Esther did not know quite how it happened, but suddenly the idea of the servants dressed as primitive savages struck her as exquisitely funny. She threw back her head and laughed, her cloak sliding from her shoulders to show the magnificence of her gown and emerald necklace.
The two men who had been sitting in the corner got to their feet and sidled out. Lord Guy watched them go.
Then he turned his attention to Esther, who was still laughing.
“You are foxed, my sweeting,” he said.
Esther stopped laughing. “Is that what it is?” she asked.
“Perhaps. Have some more.”
“I would not take any,” said Esther, holding out her glass, “were I not persuaded you are mistaken. The warmth from the fire is having a beneficial effect on me.”
“We cannot stay here much longer,” said Lord Guy. “Two rough-looking men left after they had seen your necklace. They may have gone to find accomplices.”
“Fiddle!” laughed Esther, who was feeling wonderfully elated.
“Mayhap they will become lost in the fog, although these rats are used to hunting by night. Darling Esther, I could sit with you here until the end of time, but I fear we might be in danger.”

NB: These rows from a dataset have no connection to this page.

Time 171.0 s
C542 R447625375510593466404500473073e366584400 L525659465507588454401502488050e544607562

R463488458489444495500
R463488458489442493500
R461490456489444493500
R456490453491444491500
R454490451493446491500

“You have no right to call me Esther,” said Esther owlishly. “Not even when we are married. I shall call you Carlton and you shall call me Lady Guy.”
“I am glad you have decided to marry me,” he said. He took out a piece of paper and held it up. “See! Special license.”
“No!” cried Esther. “I was funning. How could you get a special license?”
“One of my second cousins is married to a bishop.”
“Why such haste? Why? If and when I get married, the wedding will be set for a year after the engagement, as is proper.”
“Dear Esther, under that gloriously prim exterior is a wild and dangerous woman who might marry anyone to spite me. I intend to have you all to myself, and as soon as possible.”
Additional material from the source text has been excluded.